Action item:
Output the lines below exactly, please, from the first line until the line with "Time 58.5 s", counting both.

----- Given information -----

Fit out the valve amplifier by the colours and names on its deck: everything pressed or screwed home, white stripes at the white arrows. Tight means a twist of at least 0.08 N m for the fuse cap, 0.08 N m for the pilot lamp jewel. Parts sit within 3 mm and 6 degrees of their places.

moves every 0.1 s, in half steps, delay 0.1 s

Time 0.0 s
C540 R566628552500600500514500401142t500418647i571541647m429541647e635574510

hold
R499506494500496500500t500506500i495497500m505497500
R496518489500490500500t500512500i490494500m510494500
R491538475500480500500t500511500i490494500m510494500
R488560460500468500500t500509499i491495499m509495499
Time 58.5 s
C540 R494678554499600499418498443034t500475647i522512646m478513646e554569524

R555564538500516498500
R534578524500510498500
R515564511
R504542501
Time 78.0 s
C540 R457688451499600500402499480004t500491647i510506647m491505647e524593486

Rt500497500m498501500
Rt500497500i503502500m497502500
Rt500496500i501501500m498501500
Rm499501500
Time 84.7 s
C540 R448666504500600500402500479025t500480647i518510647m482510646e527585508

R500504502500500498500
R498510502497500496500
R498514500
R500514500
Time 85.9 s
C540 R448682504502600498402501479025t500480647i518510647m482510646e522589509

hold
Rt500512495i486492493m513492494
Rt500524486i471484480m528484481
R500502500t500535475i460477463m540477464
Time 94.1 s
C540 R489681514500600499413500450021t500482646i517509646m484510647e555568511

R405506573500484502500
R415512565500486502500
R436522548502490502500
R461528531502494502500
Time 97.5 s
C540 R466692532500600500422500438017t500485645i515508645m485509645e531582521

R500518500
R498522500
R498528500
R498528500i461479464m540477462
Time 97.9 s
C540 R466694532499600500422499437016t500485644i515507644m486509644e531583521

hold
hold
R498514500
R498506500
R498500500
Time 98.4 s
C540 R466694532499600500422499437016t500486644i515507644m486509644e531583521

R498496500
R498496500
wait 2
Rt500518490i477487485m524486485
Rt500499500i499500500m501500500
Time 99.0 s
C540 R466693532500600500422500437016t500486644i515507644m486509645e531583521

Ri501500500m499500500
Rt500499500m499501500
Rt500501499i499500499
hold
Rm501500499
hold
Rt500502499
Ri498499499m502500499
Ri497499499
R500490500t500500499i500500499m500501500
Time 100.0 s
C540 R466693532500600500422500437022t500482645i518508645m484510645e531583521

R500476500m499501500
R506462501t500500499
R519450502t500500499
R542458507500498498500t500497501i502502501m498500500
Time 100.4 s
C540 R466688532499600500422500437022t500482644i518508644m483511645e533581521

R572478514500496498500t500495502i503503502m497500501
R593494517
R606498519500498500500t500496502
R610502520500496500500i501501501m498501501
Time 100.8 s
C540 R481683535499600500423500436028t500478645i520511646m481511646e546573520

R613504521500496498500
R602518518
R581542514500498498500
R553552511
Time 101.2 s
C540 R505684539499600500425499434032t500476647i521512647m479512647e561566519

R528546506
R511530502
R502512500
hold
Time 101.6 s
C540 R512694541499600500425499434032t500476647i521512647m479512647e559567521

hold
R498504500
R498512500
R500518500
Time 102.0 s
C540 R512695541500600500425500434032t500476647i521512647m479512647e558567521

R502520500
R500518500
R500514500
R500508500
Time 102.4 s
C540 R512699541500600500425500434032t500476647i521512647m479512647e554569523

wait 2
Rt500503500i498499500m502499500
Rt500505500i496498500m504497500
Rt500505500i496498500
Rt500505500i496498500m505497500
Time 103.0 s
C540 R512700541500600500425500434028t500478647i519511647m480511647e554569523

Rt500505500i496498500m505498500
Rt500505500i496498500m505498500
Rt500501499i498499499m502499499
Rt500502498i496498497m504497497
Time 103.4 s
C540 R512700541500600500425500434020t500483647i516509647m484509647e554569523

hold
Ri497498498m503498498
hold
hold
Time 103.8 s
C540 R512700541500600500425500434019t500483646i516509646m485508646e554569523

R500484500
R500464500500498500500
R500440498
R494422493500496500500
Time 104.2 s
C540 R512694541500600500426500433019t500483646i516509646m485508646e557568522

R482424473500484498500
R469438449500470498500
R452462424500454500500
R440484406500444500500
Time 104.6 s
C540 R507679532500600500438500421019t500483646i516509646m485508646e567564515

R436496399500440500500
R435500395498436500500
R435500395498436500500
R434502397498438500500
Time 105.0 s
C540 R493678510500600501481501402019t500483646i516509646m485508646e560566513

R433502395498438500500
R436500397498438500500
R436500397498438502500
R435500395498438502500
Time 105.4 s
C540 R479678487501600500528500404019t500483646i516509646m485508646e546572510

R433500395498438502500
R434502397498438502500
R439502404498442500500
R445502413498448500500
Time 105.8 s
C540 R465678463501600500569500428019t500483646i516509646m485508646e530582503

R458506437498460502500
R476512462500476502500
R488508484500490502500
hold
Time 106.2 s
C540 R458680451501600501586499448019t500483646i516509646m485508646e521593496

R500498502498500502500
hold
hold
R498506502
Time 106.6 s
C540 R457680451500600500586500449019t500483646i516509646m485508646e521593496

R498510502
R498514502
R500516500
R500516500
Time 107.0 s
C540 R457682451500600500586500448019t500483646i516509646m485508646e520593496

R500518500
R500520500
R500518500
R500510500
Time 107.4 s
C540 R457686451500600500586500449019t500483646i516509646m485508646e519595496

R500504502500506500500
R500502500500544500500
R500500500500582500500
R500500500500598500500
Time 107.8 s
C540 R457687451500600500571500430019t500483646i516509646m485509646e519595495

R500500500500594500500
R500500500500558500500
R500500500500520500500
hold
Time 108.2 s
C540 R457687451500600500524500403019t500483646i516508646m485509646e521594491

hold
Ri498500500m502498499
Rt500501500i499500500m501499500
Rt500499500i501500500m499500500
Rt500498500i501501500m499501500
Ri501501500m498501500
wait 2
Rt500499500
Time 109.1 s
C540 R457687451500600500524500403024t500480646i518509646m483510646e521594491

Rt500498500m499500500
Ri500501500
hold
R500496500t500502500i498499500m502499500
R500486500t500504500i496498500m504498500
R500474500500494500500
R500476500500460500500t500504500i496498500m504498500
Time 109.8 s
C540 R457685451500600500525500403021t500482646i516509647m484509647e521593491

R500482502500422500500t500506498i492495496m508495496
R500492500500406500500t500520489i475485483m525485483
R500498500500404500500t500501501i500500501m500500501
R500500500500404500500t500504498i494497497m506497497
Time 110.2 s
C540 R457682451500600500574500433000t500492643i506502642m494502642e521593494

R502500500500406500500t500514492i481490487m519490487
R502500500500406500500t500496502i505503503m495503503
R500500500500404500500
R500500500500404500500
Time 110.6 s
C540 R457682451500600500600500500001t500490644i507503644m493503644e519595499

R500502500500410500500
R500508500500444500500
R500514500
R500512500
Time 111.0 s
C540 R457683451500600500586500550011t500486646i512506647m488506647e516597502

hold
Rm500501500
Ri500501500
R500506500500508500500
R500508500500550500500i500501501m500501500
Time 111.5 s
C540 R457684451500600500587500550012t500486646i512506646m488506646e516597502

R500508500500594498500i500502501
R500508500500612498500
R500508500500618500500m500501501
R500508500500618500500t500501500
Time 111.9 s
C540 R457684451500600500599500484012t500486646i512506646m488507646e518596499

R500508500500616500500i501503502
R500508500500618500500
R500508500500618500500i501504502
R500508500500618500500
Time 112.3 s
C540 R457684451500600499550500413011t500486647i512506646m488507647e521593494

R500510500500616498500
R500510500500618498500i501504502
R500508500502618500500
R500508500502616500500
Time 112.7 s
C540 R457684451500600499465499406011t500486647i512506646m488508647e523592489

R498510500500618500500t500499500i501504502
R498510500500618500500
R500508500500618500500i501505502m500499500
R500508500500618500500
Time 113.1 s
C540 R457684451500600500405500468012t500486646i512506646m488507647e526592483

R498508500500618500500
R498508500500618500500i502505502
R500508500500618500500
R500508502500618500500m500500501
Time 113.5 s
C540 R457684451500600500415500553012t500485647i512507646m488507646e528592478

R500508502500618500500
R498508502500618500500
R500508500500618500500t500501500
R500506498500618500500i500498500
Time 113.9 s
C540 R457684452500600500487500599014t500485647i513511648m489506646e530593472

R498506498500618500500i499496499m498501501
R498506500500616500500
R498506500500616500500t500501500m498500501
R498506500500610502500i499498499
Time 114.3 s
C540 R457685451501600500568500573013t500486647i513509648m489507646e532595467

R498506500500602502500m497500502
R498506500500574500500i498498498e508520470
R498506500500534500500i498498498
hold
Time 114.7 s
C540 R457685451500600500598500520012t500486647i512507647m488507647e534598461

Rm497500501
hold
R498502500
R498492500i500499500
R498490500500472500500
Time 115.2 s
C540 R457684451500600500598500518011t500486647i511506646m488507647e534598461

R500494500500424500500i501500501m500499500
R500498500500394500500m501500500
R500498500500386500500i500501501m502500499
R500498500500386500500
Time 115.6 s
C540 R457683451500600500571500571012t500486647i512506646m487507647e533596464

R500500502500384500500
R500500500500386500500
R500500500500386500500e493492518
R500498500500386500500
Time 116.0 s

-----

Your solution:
Fit out the valve amplifier by the colours and names on its deck: everything pressed or screwed home, white stripes at the white arrows. Tight means a twist of at least 0.08 N m for the fuse cap, 0.08 N m for the pilot lamp jewel. Parts sit within 3 mm and 6 degrees of their places.

moves every 0.1 s, in half steps, delay 0.1 s

Time 0.0 s
C540 R566628552500600500514500401142t500418647i571541647m429541647e635574510

hold
R499506494500496500500t500506500i495497500m505497500
R496518489500490500500t500512500i490494500m510494500
R491538475500480500500t500511500i490494500m510494500
R488560460500468500500t500509499i491495499m509495499
Time 58.5 s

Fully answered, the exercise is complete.